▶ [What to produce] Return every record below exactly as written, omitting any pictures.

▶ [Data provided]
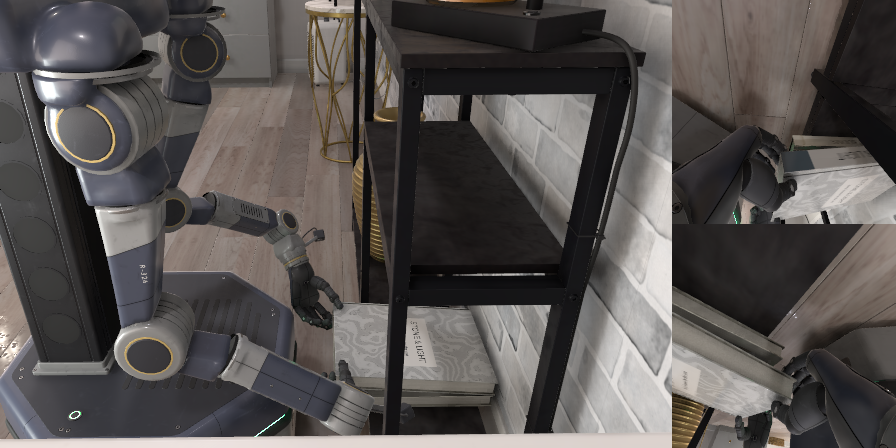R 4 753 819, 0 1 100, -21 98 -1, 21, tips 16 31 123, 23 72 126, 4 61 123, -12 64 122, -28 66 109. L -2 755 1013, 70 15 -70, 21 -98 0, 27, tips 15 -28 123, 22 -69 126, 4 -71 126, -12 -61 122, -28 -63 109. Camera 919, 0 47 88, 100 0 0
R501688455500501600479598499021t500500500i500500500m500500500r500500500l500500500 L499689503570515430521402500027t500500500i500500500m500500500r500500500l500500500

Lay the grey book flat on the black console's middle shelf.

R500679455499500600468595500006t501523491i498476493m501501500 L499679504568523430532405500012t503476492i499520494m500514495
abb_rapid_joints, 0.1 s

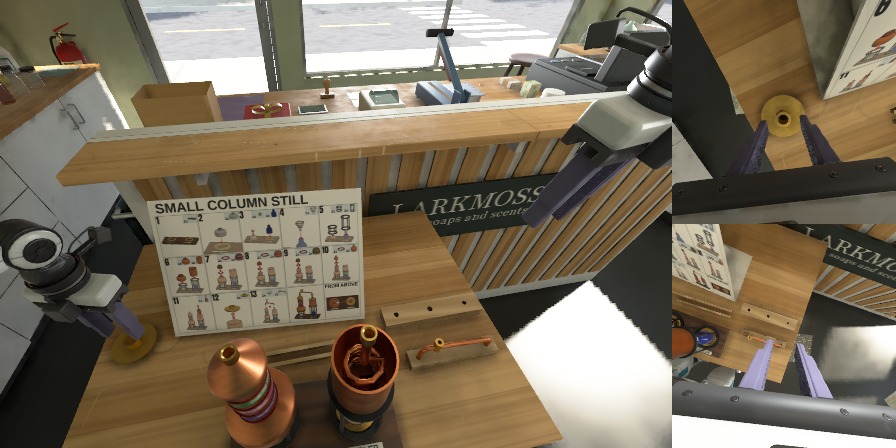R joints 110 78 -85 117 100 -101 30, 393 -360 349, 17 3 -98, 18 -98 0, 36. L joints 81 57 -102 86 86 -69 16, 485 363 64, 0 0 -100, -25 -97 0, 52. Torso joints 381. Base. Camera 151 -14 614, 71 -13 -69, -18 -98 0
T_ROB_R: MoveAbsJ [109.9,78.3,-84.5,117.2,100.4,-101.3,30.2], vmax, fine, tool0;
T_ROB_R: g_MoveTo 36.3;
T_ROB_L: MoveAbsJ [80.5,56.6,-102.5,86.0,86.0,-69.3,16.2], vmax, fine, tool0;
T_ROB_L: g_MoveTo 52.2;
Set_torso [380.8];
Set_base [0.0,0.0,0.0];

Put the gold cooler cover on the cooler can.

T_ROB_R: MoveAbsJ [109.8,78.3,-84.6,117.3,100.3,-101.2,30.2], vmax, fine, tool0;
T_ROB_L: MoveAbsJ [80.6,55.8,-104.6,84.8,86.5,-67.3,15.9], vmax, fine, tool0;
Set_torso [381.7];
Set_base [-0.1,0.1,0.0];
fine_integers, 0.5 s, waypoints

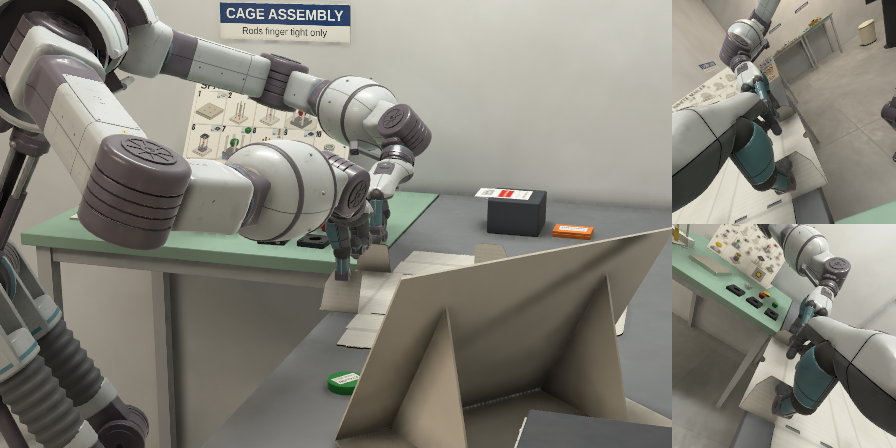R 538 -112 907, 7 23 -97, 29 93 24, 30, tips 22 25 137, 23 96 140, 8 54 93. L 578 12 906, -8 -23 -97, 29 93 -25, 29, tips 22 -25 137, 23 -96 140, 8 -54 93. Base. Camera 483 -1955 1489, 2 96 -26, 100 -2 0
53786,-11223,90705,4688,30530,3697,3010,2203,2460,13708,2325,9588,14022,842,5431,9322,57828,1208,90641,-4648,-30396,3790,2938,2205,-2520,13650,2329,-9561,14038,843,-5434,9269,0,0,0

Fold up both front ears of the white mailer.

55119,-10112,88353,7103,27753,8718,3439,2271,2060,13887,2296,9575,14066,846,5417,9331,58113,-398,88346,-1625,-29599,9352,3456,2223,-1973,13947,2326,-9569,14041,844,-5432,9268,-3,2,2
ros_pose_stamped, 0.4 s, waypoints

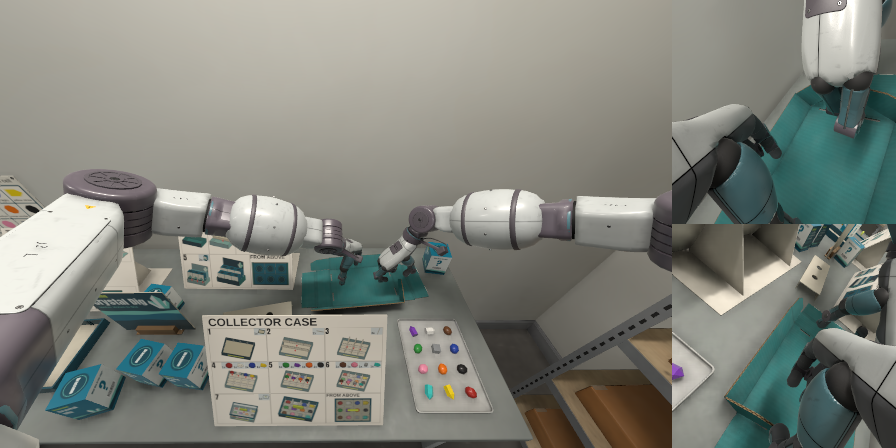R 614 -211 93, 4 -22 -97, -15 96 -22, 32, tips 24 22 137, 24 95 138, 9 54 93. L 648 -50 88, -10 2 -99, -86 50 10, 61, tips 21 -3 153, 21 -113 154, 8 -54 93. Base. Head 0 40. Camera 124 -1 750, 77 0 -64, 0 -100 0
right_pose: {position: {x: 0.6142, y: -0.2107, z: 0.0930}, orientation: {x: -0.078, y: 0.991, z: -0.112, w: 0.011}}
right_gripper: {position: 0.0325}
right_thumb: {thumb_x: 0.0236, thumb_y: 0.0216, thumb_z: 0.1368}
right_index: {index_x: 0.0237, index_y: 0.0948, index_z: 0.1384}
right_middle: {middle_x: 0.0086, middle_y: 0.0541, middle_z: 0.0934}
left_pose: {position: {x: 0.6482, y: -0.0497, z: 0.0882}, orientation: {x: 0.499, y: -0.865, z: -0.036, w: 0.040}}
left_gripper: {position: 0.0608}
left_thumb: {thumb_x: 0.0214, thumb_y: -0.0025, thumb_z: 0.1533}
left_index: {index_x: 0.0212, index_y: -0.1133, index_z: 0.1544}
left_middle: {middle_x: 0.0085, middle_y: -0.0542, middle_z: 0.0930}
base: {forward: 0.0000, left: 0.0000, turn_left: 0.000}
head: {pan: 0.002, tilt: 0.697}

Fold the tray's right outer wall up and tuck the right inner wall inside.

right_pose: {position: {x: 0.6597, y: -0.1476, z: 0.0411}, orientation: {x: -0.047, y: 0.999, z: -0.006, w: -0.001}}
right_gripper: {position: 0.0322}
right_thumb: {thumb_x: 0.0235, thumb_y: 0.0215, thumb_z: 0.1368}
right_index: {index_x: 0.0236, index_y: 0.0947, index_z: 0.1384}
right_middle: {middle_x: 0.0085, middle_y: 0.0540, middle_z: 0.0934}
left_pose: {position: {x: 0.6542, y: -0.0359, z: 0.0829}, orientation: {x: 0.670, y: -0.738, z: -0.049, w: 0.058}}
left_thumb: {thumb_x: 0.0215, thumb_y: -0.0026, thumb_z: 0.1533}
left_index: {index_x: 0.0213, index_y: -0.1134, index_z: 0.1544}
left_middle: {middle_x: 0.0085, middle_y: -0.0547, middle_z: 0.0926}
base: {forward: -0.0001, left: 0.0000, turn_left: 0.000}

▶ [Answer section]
R 4 753 819, 0 1 100, -21 98 -1, 21, tips 16 31 123, 23 72 126, 4 61 123, -12 64 122, -28 66 109. L -2 755 1013, 70 15 -70, 21 -98 0, 27, tips 15 -28 123, 22 -69 126, 4 -71 126, -12 -61 122, -28 -63 109. Camera 919, 0 47 88, 100 0 0
R501688455500501600479598499021t500500500i500500500m500500500r500500500l500500500 L499689503570515430521402500027t500500500i500500500m500500500r500500500l500500500

Lay the grey book flat on the black console's middle shelf.

R500679455499500600468595500006t501523491i498476493m501501500 L499679504568523430532405500012t503476492i499520494m500514495
abb_rapid_joints, 0.1 s

R joints 110 78 -85 117 100 -101 30, 393 -360 349, 17 3 -98, 18 -98 0, 36. L joints 81 57 -102 86 86 -69 16, 485 363 64, 0 0 -100, -25 -97 0, 52. Torso joints 381. Base. Camera 151 -14 614, 71 -13 -69, -18 -98 0
T_ROB_R: MoveAbsJ [109.9,78.3,-84.5,117.2,100.4,-101.3,30.2], vmax, fine, tool0;
T_ROB_R: g_MoveTo 36.3;
T_ROB_L: MoveAbsJ [80.5,56.6,-102.5,86.0,86.0,-69.3,16.2], vmax, fine, tool0;
T_ROB_L: g_MoveTo 52.2;
Set_torso [380.8];
Set_base [0.0,0.0,0.0];

Put the gold cooler cover on the cooler can.

T_ROB_R: MoveAbsJ [109.8,78.3,-84.6,117.3,100.3,-101.2,30.2], vmax, fine, tool0;
T_ROB_L: MoveAbsJ [80.6,55.8,-104.6,84.8,86.5,-67.3,15.9], vmax, fine, tool0;
Set_torso [381.7];
Set_base [-0.1,0.1,0.0];
fine_integers, 0.5 s, waypoints

R 538 -112 907, 7 23 -97, 29 93 24, 30, tips 22 25 137, 23 96 140, 8 54 93. L 578 12 906, -8 -23 -97, 29 93 -25, 29, tips 22 -25 137, 23 -96 140, 8 -54 93. Base. Camera 483 -1955 1489, 2 96 -26, 100 -2 0
53786,-11223,90705,4688,30530,3697,3010,2203,2460,13708,2325,9588,14022,842,5431,9322,57828,1208,90641,-4648,-30396,3790,2938,2205,-2520,13650,2329,-9561,14038,843,-5434,9269,0,0,0

Fold up both front ears of the white mailer.

55119,-10112,88353,7103,27753,8718,3439,2271,2060,13887,2296,9575,14066,846,5417,9331,58113,-398,88346,-1625,-29599,9352,3456,2223,-1973,13947,2326,-9569,14041,844,-5432,9268,-3,2,2
ros_pose_stamped, 0.4 s, waypoints

R 614 -211 93, 4 -22 -97, -15 96 -22, 32, tips 24 22 137, 24 95 138, 9 54 93. L 648 -50 88, -10 2 -99, -86 50 10, 61, tips 21 -3 153, 21 -113 154, 8 -54 93. Base. Head 0 40. Camera 124 -1 750, 77 0 -64, 0 -100 0
right_pose: {position: {x: 0.6142, y: -0.2107, z: 0.0930}, orientation: {x: -0.078, y: 0.991, z: -0.112, w: 0.011}}
right_gripper: {position: 0.0325}
right_thumb: {thumb_x: 0.0236, thumb_y: 0.0216, thumb_z: 0.1368}
right_index: {index_x: 0.0237, index_y: 0.0948, index_z: 0.1384}
right_middle: {middle_x: 0.0086, middle_y: 0.0541, middle_z: 0.0934}
left_pose: {position: {x: 0.6482, y: -0.0497, z: 0.0882}, orientation: {x: 0.499, y: -0.865, z: -0.036, w: 0.040}}
left_gripper: {position: 0.0608}
left_thumb: {thumb_x: 0.0214, thumb_y: -0.0025, thumb_z: 0.1533}
left_index: {index_x: 0.0212, index_y: -0.1133, index_z: 0.1544}
left_middle: {middle_x: 0.0085, middle_y: -0.0542, middle_z: 0.0930}
base: {forward: 0.0000, left: 0.0000, turn_left: 0.000}
head: {pan: 0.002, tilt: 0.697}

Fold the tray's right outer wall up and tuck the right inner wall inside.

right_pose: {position: {x: 0.6597, y: -0.1476, z: 0.0411}, orientation: {x: -0.047, y: 0.999, z: -0.006, w: -0.001}}
right_gripper: {position: 0.0322}
right_thumb: {thumb_x: 0.0235, thumb_y: 0.0215, thumb_z: 0.1368}
right_index: {index_x: 0.0236, index_y: 0.0947, index_z: 0.1384}
right_middle: {middle_x: 0.0085, middle_y: 0.0540, middle_z: 0.0934}
left_pose: {position: {x: 0.6542, y: -0.0359, z: 0.0829}, orientation: {x: 0.670, y: -0.738, z: -0.049, w: 0.058}}
left_thumb: {thumb_x: 0.0215, thumb_y: -0.0026, thumb_z: 0.1533}
left_index: {index_x: 0.0213, index_y: -0.1134, index_z: 0.1544}
left_middle: {middle_x: 0.0085, middle_y: -0.0547, middle_z: 0.0926}
base: {forward: -0.0001, left: 0.0000, turn_left: 0.000}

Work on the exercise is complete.